Wood is one of the easiest materials for us to work with hand tools; you don’t need industrial plant to make something out of wood. Wood is buoyant. It’s easy to paint, or coat with other protectants. Aesthetically, it has a hold on us that no other material does. I think this goes back to its direct connection to the natural world; wood is never far removed, to our senses, from the tree it once was. But that is a topic for a whole other essay.

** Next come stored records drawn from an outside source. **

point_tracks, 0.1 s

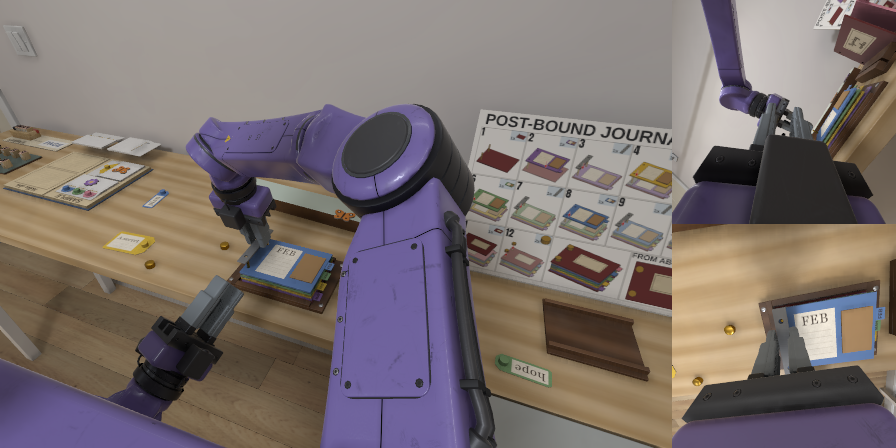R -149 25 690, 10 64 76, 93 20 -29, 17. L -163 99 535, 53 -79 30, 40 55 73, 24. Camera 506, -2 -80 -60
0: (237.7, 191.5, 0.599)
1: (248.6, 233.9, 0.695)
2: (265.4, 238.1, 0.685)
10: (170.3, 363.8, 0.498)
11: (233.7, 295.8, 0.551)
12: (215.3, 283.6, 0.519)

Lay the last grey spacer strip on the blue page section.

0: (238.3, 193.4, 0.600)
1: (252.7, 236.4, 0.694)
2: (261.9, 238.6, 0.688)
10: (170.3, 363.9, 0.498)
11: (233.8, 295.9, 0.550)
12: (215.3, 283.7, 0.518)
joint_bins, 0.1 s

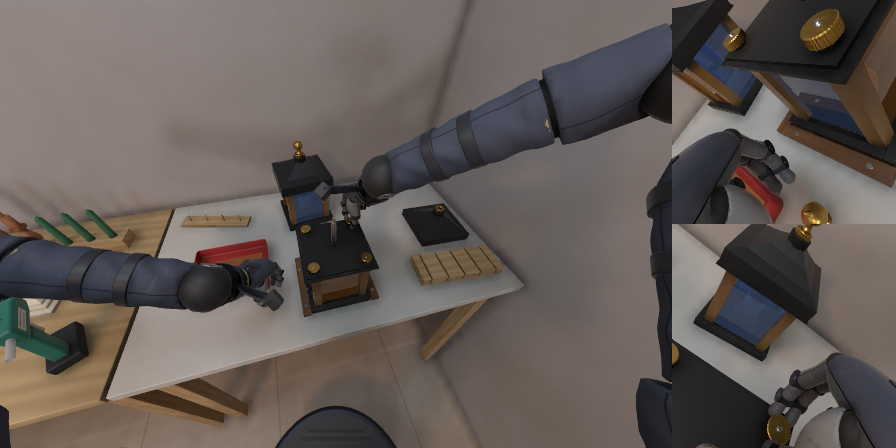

People literally conquered the world in wooden boats and ships. On the other hand, wood burns, and it rots.
Those who work with any material focus much of their energy on mitigating whatever its weaknesses are. Working with steel means working against rust. Working with wood means working against rot. In the case of modern construction wood, the best stuff is impregnated with toxins against insects and fungi, then re-dried in a kiln to make it straight, dense, and ready to paint. But no matter how well we treat a piece of wood, if we don’t provide adequate air circulation, it will rot, probably sooner rather than later. And nothing helps rot progress like ignoring it. I will be installing a bunch of round aluminum vents in the deck when I finish replacing all the rotten pieces.
And I still have new pieces to install, so I’m going to cook breakfast, gladly, then head out back, reluctantly. I hope you have a relaxing, rot-free Sunday.